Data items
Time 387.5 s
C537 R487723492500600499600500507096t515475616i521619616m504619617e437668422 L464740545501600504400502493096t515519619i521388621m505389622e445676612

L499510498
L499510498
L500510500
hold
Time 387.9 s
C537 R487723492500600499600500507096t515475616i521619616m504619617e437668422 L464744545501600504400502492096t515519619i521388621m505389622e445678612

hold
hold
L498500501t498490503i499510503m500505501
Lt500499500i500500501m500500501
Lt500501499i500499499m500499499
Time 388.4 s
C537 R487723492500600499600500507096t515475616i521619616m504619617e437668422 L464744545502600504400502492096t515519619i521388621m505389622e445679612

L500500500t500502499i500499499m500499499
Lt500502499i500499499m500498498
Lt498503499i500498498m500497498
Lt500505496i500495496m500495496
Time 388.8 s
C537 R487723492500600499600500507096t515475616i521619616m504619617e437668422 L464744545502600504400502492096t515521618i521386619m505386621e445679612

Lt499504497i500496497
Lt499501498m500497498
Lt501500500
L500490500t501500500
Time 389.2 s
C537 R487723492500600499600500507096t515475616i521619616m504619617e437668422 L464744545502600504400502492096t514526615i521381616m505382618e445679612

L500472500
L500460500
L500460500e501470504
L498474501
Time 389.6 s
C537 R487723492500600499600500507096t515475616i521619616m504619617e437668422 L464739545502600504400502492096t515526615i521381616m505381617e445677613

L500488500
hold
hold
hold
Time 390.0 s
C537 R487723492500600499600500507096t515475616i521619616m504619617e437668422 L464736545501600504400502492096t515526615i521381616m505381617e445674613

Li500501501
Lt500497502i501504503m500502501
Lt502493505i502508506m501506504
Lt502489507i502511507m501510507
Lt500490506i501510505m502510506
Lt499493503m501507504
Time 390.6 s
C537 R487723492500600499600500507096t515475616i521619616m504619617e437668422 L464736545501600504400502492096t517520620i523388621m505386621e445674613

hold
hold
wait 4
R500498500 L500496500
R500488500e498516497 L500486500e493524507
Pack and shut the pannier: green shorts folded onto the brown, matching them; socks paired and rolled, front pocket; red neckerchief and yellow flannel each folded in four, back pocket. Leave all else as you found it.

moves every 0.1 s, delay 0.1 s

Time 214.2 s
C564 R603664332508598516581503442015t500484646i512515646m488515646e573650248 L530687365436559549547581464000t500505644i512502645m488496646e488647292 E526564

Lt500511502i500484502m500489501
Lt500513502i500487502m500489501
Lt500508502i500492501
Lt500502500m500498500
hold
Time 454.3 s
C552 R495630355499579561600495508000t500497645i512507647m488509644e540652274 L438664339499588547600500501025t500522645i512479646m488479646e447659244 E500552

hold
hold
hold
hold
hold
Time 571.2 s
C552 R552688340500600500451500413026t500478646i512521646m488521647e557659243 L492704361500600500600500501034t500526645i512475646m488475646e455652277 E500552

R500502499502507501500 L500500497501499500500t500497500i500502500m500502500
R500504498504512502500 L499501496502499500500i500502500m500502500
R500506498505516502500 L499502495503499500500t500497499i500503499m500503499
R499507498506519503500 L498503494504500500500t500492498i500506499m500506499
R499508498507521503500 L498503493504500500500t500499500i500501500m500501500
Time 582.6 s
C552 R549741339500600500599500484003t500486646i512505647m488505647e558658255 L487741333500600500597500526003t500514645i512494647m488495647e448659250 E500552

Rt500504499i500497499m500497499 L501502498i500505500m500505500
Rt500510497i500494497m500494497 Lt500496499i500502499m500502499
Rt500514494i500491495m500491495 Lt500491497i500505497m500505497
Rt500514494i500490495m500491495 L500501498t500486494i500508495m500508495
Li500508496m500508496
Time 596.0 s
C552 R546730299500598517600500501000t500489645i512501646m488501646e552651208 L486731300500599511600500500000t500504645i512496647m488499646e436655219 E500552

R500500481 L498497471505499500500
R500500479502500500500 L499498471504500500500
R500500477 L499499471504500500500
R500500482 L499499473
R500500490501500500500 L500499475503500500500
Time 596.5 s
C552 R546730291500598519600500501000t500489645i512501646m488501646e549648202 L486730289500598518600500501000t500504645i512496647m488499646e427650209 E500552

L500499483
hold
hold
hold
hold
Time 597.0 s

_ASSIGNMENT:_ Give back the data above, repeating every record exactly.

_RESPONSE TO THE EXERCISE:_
Time 387.5 s
C537 R487723492500600499600500507096t515475616i521619616m504619617e437668422 L464740545501600504400502493096t515519619i521388621m505389622e445676612

L499510498
L499510498
L500510500
hold
Time 387.9 s
C537 R487723492500600499600500507096t515475616i521619616m504619617e437668422 L464744545501600504400502492096t515519619i521388621m505389622e445678612

hold
hold
L498500501t498490503i499510503m500505501
Lt500499500i500500501m500500501
Lt500501499i500499499m500499499
Time 388.4 s
C537 R487723492500600499600500507096t515475616i521619616m504619617e437668422 L464744545502600504400502492096t515519619i521388621m505389622e445679612

L500500500t500502499i500499499m500499499
Lt500502499i500499499m500498498
Lt498503499i500498498m500497498
Lt500505496i500495496m500495496
Time 388.8 s
C537 R487723492500600499600500507096t515475616i521619616m504619617e437668422 L464744545502600504400502492096t515521618i521386619m505386621e445679612

Lt499504497i500496497
Lt499501498m500497498
Lt501500500
L500490500t501500500
Time 389.2 s
C537 R487723492500600499600500507096t515475616i521619616m504619617e437668422 L464744545502600504400502492096t514526615i521381616m505382618e445679612

L500472500
L500460500
L500460500e501470504
L498474501
Time 389.6 s
C537 R487723492500600499600500507096t515475616i521619616m504619617e437668422 L464739545502600504400502492096t515526615i521381616m505381617e445677613

L500488500
hold
hold
hold
Time 390.0 s
C537 R487723492500600499600500507096t515475616i521619616m504619617e437668422 L464736545501600504400502492096t515526615i521381616m505381617e445674613

Li500501501
Lt500497502i501504503m500502501
Lt502493505i502508506m501506504
Lt502489507i502511507m501510507
Lt500490506i501510505m502510506
Lt499493503m501507504
Time 390.6 s
C537 R487723492500600499600500507096t515475616i521619616m504619617e437668422 L464736545501600504400502492096t517520620i523388621m505386621e445674613

hold
hold
wait 4
R500498500 L500496500
R500488500e498516497 L500486500e493524507
Pack and shut the pannier: green shorts folded onto the brown, matching them; socks paired and rolled, front pocket; red neckerchief and yellow flannel each folded in four, back pocket. Leave all else as you found it.

moves every 0.1 s, delay 0.1 s

Time 214.2 s
C564 R603664332508598516581503442015t500484646i512515646m488515646e573650248 L530687365436559549547581464000t500505644i512502645m488496646e488647292 E526564

Lt500511502i500484502m500489501
Lt500513502i500487502m500489501
Lt500508502i500492501
Lt500502500m500498500
hold
Time 454.3 s
C552 R495630355499579561600495508000t500497645i512507647m488509644e540652274 L438664339499588547600500501025t500522645i512479646m488479646e447659244 E500552

hold
hold
hold
hold
hold
Time 571.2 s
C552 R552688340500600500451500413026t500478646i512521646m488521647e557659243 L492704361500600500600500501034t500526645i512475646m488475646e455652277 E500552

R500502499502507501500 L500500497501499500500t500497500i500502500m500502500
R500504498504512502500 L499501496502499500500i500502500m500502500
R500506498505516502500 L499502495503499500500t500497499i500503499m500503499
R499507498506519503500 L498503494504500500500t500492498i500506499m500506499
R499508498507521503500 L498503493504500500500t500499500i500501500m500501500
Time 582.6 s
C552 R549741339500600500599500484003t500486646i512505647m488505647e558658255 L487741333500600500597500526003t500514645i512494647m488495647e448659250 E500552

Rt500504499i500497499m500497499 L501502498i500505500m500505500
Rt500510497i500494497m500494497 Lt500496499i500502499m500502499
Rt500514494i500491495m500491495 Lt500491497i500505497m500505497
Rt500514494i500490495m500491495 L500501498t500486494i500508495m500508495
Li500508496m500508496
Time 596.0 s
C552 R546730299500598517600500501000t500489645i512501646m488501646e552651208 L486731300500599511600500500000t500504645i512496647m488499646e436655219 E500552

R500500481 L498497471505499500500
R500500479502500500500 L499498471504500500500
R500500477 L499499471504500500500
R500500482 L499499473
R500500490501500500500 L500499475503500500500
Time 596.5 s
C552 R546730291500598519600500501000t500489645i512501646m488501646e549648202 L486730289500598518600500501000t500504645i512496647m488499646e427650209 E500552

L500499483
hold
hold
hold
hold
Time 597.0 s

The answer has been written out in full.